Writing Movie “WRONGS”
By Jim West
Directed by Simon McQuoid
Written by Greg Russo, Dave Callaham, and Oren Uziel,
It was 1992 when Midway Games unleashed a video game that would become a multi-million dollar media franchise. The characters of Sub-Zero, Scorpion, etc would become part of mainstream culture. Three writer’s on this film based upon long standing well established characters should be a walk in the park. This should be an easy to write task to pull together a story that has been told and retold multiple times across many films and media.
Here comes the spoilers.
In ancient Japan, assassins led by Bi-Han kill the warriors of the rival ninja clan led by Hanzo Hasashi, including Hanzo’s wife and son. Hanzo kills the attackers before being killed by Bi-Han, resulting in his soul being condemned to the Netherrealm. Raiden, god of thunder, arrives and takes Hanzo’s surviving infant daughter to safety. This opening scene is perhaps the best part of the film, and definitely the best in any Mortal Kombat film.
We jump to modern day with new character, Cole Young, who is rather….meh. He is the modern descendant of Hanzo’s bloodline and his destiny is tied to the Mortal Kombat tournament. He is shown as a fighter who has lost his edge and lacks confidence. Jax and Sonja Blade get their introductions and we get a great take on Kano performed flawlessly by Joshua Lawson. He perhaps may be the most interesting character in the entire film. Unfortunate given that Cole and Hanzo were supposed to be the heart of this film. In fact the film lacks both heart and a soul. Quite frankly the film needed more Hanzo in it. The most exciting parts are the face-offs between Sub-Zero and Scorpion.

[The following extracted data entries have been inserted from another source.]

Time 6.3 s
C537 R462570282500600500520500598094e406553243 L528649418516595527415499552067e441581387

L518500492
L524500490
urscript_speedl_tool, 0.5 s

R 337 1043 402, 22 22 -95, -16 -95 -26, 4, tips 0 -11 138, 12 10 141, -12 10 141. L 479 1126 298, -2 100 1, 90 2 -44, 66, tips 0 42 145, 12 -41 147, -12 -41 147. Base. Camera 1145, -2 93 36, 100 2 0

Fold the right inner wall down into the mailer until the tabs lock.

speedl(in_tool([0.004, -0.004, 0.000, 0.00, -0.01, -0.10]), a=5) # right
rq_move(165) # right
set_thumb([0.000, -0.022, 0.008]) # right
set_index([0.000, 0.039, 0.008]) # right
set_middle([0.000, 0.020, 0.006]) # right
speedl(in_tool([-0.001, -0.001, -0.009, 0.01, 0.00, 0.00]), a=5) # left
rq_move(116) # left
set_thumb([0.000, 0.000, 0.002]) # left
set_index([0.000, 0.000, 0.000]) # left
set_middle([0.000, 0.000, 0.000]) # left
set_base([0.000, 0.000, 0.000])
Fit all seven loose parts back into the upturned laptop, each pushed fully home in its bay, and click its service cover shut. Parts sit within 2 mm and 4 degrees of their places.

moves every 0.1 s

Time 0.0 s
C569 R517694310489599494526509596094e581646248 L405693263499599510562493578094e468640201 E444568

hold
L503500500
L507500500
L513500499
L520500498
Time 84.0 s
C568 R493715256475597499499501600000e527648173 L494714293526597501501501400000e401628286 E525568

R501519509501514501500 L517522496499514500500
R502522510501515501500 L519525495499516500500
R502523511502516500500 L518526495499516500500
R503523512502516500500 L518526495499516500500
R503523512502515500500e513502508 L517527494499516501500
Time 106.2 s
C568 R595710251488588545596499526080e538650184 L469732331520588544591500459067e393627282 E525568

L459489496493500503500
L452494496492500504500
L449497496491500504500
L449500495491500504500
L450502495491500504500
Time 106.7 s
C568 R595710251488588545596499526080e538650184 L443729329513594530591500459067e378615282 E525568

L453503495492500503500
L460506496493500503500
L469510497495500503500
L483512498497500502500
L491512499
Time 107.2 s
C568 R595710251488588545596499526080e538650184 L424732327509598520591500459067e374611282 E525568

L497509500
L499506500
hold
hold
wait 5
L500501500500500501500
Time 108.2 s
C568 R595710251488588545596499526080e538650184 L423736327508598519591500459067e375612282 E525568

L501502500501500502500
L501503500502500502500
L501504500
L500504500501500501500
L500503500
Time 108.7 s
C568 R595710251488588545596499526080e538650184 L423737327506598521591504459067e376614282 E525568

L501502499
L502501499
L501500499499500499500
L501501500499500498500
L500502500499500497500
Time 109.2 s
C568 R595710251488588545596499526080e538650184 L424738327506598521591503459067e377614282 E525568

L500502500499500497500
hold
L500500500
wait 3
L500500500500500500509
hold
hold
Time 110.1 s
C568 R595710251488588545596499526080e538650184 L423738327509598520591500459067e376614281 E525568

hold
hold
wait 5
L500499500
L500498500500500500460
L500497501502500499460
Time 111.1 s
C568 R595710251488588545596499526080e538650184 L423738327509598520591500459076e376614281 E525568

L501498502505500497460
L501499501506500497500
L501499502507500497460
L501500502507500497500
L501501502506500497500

Sub-Zero versus Scorpion ramp up could have been much better. More brutal and vicious. The end of the film should have shown Sub-Zero being resurrected by Shang Tsung so their battle can rage on for eternity. I think a sequel film should explore Sub-Zero’s backstory to show his side of their lifelong battle as a way to split the audience on which character they root for. This film clearly establishes Sub-Zero as a nonredeemable bad guy from the opening scenes and throughout the film. If they showed a flashback of what he lost and went through in his life that brought him to Shang Tsung would have given us some insight to what is driving him to destroy earth. Sometimes having two characters who in their respective ways and perspectives are right, but also wrong is a delicate balance to write. Yet that is the very thing this film needed to elevate it beyond just CGI and action spectacle and into a film that causes debate among audience goers long after the end credits roll.
Thanks for reading Writing Movie ‘WRONGS’.